The first element of the squadron commenced its life at Echelon Square, Colombo Fort. In 1956, the squadron moved from Echelon Square to Army Camp, Ridiyagama for its training. Maximum priority was given to training under the guidance of Major George Carson, who was sent to Sri Lanka by the Queens Dragoon Guards, during this vital formative stage and it was during this period that a firm foundation for a stable regiment was laid, which has lasted even up to date. The first armoured vehicles received by the regiment consisted of 4 x Mark 1 unturreted Ferret Scout Cars (FSC) bearing numbers AY 4265, 4266, 4267 and 4268. The reconnaissance troop also consisted of motor cycle combinations. In 1956 more MK II turreted FSCs arrived. The squadron named 'A' Squadron thus consisted of 'A' vehicles. Intensive recruitment was carried out during this period and they were speedily put through their paces. These batches of recruits were trained from December 1956 to December 1957. Whilst the squadron was under training, it participated in the first Army Tattoo in 1956.

By the end of 1956, the squadron steadily expanded and its numbers swelled to 9 Officers and 160 men. Concentrated and systematic training was continued at Ridiyagama which included Driver training, Gunnery training, Radio training, Assault Trooper training and Battle inoculation for all. Ridiyagama with its rugged terrain and the surrounding jungles, ideally suited for the task of training, became the home for the Reconnaissance Squadron. Towards the end of 1957 the squadron moved to Ampara to undertake flood relief duties. In December due to escalation of communal violence in Colombo, squadron HQ and other elements moved to Rock House Camp in Colombo 15, on 15th December 1957. Rock House Camp thereafter became the permanent home of armour and since then the regiment has continued to celebrate 15th December as its 'birthday'.

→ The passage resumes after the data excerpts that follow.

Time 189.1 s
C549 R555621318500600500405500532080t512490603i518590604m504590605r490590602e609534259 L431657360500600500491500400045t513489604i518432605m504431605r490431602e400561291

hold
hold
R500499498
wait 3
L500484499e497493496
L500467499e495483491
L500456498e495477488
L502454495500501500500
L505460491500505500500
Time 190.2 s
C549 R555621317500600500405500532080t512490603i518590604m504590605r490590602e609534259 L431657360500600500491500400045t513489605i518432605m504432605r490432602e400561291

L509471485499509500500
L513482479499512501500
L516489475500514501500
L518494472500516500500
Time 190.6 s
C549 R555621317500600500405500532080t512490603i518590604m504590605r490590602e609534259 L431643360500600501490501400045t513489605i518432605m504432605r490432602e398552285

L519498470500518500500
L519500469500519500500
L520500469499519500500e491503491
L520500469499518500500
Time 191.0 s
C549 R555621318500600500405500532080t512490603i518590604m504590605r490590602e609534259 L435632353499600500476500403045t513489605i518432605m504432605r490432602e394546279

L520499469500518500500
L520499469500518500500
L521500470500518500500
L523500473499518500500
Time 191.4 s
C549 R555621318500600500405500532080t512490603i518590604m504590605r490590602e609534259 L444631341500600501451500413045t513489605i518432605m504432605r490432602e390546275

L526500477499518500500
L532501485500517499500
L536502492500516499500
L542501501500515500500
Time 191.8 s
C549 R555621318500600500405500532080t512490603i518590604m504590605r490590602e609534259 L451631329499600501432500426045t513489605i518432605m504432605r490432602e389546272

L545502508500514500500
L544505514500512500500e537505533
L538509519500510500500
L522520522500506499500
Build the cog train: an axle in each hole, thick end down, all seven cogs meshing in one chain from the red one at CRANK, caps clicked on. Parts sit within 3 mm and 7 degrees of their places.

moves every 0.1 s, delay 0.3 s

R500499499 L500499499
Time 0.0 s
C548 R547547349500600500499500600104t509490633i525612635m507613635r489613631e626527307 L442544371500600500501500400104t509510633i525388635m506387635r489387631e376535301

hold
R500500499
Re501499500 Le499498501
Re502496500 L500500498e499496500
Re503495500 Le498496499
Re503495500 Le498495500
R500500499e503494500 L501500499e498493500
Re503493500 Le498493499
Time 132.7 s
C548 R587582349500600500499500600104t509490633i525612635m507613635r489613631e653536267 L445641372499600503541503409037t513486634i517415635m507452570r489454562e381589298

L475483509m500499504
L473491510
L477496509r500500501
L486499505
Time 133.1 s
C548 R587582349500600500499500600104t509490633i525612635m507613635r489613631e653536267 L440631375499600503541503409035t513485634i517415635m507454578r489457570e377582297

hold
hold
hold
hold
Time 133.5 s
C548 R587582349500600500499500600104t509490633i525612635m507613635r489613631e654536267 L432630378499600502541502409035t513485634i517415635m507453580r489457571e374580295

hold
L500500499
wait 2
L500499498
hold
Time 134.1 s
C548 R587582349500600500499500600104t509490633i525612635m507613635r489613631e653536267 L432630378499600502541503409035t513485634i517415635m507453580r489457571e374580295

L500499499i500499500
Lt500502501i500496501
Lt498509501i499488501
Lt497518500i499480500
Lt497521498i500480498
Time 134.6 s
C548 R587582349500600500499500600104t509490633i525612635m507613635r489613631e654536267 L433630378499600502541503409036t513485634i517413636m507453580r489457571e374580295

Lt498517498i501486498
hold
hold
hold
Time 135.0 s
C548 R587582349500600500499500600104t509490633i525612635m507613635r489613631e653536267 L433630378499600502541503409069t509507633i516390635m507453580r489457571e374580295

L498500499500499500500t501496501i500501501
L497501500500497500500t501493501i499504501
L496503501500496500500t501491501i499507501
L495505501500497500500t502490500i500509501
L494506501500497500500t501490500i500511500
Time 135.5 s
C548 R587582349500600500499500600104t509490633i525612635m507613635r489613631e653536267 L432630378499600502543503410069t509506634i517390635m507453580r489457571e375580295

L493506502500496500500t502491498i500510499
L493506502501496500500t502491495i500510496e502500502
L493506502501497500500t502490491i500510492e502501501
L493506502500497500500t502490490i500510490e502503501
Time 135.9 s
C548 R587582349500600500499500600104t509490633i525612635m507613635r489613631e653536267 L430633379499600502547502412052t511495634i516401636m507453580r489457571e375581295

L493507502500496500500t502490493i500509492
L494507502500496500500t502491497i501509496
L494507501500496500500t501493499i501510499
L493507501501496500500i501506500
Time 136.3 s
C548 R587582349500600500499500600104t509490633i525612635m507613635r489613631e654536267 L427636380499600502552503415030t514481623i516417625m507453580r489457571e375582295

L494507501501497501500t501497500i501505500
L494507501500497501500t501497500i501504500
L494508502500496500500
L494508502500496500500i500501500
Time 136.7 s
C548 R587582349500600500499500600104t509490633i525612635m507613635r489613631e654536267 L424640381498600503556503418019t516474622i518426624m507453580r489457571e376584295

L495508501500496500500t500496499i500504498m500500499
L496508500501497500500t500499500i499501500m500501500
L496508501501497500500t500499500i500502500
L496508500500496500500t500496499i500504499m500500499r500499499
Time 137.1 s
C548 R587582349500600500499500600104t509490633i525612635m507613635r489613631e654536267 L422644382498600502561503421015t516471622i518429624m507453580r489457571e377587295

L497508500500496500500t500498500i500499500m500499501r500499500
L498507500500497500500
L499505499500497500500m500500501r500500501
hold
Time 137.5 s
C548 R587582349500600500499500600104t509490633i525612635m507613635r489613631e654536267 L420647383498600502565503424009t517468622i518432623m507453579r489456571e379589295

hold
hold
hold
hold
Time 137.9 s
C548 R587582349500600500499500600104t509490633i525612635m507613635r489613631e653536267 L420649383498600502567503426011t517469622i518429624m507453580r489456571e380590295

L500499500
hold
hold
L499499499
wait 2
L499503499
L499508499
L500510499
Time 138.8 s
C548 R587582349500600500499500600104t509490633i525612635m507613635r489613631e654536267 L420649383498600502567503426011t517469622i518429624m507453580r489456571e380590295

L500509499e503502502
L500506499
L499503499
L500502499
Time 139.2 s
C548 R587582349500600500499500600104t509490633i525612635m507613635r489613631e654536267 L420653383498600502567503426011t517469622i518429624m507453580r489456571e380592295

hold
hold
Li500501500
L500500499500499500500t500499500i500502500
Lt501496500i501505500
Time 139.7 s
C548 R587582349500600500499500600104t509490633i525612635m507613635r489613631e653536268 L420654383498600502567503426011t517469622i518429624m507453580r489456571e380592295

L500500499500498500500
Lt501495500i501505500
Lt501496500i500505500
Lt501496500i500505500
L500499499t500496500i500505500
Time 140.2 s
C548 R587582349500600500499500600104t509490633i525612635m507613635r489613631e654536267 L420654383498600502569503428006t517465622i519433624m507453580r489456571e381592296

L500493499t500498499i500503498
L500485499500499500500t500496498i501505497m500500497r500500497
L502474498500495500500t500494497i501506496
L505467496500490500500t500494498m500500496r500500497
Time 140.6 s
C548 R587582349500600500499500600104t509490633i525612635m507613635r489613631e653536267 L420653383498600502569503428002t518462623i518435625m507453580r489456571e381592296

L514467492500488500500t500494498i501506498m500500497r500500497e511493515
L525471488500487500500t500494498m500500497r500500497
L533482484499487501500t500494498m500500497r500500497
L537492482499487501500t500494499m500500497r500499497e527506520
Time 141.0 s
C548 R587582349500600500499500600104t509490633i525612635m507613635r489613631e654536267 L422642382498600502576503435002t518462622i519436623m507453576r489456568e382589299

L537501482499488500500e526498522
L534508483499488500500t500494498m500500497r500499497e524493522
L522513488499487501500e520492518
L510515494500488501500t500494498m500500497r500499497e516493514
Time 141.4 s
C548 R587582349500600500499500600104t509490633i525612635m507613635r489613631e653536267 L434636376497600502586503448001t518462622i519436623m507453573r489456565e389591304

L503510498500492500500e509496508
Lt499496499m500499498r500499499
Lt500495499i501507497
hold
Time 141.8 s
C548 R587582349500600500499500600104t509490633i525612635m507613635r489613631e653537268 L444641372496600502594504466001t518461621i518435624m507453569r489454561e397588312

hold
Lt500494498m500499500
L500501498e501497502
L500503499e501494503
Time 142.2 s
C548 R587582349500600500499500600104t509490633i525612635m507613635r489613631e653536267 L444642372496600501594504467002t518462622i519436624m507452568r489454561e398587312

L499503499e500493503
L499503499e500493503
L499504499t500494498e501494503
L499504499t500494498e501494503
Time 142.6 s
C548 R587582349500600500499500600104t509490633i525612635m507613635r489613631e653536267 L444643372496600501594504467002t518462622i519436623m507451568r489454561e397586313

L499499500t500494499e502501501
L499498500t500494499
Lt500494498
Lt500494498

With the squadron being located at its new home at the end of 1957, the year 1958 brought a new chapter to the regiment and its development. In 1958 the squadron was called upon to proceed to Batticaloa to deal with communal riots and was fully committed up to 1962. The squadron played a very prominent role during this period with communal violence spreading island wide and the country being placed under emergency rule. Towards the latter part of 1958, the squadron was divided into three troops, viz, A, B and C. It was in 1958 that the regiment received the first consignment of 'A' vehicles with a heavy armament. The arrival of the Daimler Armoured Cars numbered AY 4271 to AY 4282 undoubtedly enhanced the capability of the squadron. During this period the squadron was also provided with the first consignment of assault troop vehicles. They were wide bodied Willy's Jeeps fitted with 4 cylinder Willy's Hurricane engines. The year 1958 saw the Squadron being elevated to the status of a Regiment. The newly raised 1st Reconnaissance Regiment thus had two Reconnaissance Squadrons of three troops each. It was during this period that the historical first shoot of Armoured Vehicles was carried out on 9th and 10th June 1959. The days on which this shoot took place is remembered with nostalgia by those who witnessed this historic shoot at the Galle Face Green in Colombo. From the year 1959 the regiment was extensively used on Internal Security duties in Batticaloa and was also committed to coast watching duties in Mannar. After the return of the regiment from Batticaloa, the regiment was redeployed with one troop deployed at Elephant Pass. In 1961, due to the take over of schools by the government, there was further deployment in Chavakachcheri and Vavuniya when problems erupted islandwide. Hence the regiment remained fully utilised, helping the nation in no uncertain way, before even being properly put on its feet, carrying out its duties most effectively with troops spread islandwide.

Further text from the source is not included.